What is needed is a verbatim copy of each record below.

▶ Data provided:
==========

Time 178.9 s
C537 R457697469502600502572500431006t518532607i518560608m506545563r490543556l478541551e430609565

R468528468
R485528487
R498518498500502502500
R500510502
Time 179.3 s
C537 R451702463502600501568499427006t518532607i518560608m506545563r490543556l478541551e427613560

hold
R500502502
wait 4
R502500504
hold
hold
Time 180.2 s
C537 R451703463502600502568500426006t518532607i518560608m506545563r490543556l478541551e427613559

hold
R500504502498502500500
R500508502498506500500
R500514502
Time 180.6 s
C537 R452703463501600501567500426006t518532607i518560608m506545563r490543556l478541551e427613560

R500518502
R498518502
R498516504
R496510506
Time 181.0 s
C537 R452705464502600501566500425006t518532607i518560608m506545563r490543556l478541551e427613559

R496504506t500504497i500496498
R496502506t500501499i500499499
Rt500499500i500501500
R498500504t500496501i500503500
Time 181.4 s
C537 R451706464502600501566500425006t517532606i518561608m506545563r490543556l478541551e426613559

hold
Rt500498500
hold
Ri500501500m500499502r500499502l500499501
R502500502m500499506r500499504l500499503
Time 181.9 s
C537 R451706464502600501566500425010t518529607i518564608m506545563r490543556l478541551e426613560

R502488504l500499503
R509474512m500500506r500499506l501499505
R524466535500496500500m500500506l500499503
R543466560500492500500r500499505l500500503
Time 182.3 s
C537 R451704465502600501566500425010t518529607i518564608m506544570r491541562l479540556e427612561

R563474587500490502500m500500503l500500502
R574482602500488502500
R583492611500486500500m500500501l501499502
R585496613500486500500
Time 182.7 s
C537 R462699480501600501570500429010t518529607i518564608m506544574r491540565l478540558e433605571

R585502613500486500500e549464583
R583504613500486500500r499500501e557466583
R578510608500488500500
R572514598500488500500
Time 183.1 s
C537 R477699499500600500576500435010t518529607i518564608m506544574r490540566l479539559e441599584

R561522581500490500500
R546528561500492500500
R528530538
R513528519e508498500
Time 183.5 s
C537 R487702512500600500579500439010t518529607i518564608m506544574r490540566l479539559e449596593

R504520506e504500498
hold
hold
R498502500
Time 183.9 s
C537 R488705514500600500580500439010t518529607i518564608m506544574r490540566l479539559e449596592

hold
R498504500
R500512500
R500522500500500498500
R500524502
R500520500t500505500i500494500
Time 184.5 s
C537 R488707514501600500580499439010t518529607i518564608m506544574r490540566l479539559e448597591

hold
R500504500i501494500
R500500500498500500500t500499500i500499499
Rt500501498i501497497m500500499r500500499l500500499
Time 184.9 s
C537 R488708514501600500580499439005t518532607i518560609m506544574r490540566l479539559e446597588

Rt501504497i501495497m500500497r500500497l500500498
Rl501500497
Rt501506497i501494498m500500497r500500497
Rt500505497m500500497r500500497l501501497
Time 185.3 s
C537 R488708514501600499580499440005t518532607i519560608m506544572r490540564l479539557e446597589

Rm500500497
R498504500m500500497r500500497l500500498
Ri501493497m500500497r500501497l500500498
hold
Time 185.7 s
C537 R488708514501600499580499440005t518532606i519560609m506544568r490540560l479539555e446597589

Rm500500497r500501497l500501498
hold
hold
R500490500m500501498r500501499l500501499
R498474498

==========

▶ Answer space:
Time 178.9 s
C537 R457697469502600502572500431006t518532607i518560608m506545563r490543556l478541551e430609565

R468528468
R485528487
R498518498500502502500
R500510502
Time 179.3 s
C537 R451702463502600501568499427006t518532607i518560608m506545563r490543556l478541551e427613560

hold
R500502502
wait 4
R502500504
hold
hold
Time 180.2 s
C537 R451703463502600502568500426006t518532607i518560608m506545563r490543556l478541551e427613559

hold
R500504502498502500500
R500508502498506500500
R500514502
Time 180.6 s
C537 R452703463501600501567500426006t518532607i518560608m506545563r490543556l478541551e427613560

R500518502
R498518502
R498516504
R496510506
Time 181.0 s
C537 R452705464502600501566500425006t518532607i518560608m506545563r490543556l478541551e427613559

R496504506t500504497i500496498
R496502506t500501499i500499499
Rt500499500i500501500
R498500504t500496501i500503500
Time 181.4 s
C537 R451706464502600501566500425006t517532606i518561608m506545563r490543556l478541551e426613559

hold
Rt500498500
hold
Ri500501500m500499502r500499502l500499501
R502500502m500499506r500499504l500499503
Time 181.9 s
C537 R451706464502600501566500425010t518529607i518564608m506545563r490543556l478541551e426613560

R502488504l500499503
R509474512m500500506r500499506l501499505
R524466535500496500500m500500506l500499503
R543466560500492500500r500499505l500500503
Time 182.3 s
C537 R451704465502600501566500425010t518529607i518564608m506544570r491541562l479540556e427612561

R563474587500490502500m500500503l500500502
R574482602500488502500
R583492611500486500500m500500501l501499502
R585496613500486500500
Time 182.7 s
C537 R462699480501600501570500429010t518529607i518564608m506544574r491540565l478540558e433605571

R585502613500486500500e549464583
R583504613500486500500r499500501e557466583
R578510608500488500500
R572514598500488500500
Time 183.1 s
C537 R477699499500600500576500435010t518529607i518564608m506544574r490540566l479539559e441599584

R561522581500490500500
R546528561500492500500
R528530538
R513528519e508498500
Time 183.5 s
C537 R487702512500600500579500439010t518529607i518564608m506544574r490540566l479539559e449596593

R504520506e504500498
hold
hold
R498502500
Time 183.9 s
C537 R488705514500600500580500439010t518529607i518564608m506544574r490540566l479539559e449596592

hold
R498504500
R500512500
R500522500500500498500
R500524502
R500520500t500505500i500494500
Time 184.5 s
C537 R488707514501600500580499439010t518529607i518564608m506544574r490540566l479539559e448597591

hold
R500504500i501494500
R500500500498500500500t500499500i500499499
Rt500501498i501497497m500500499r500500499l500500499
Time 184.9 s
C537 R488708514501600500580499439005t518532607i518560609m506544574r490540566l479539559e446597588

Rt501504497i501495497m500500497r500500497l500500498
Rl501500497
Rt501506497i501494498m500500497r500500497
Rt500505497m500500497r500500497l501501497
Time 185.3 s
C537 R488708514501600499580499440005t518532607i519560608m506544572r490540564l479539557e446597589

Rm500500497
R498504500m500500497r500500497l500500498
Ri501493497m500500497r500501497l500500498
hold
Time 185.7 s
C537 R488708514501600499580499440005t518532606i519560609m506544568r490540560l479539555e446597589

Rm500500497r500501497l500501498
hold
hold
R500490500m500501498r500501499l500501499
R498474498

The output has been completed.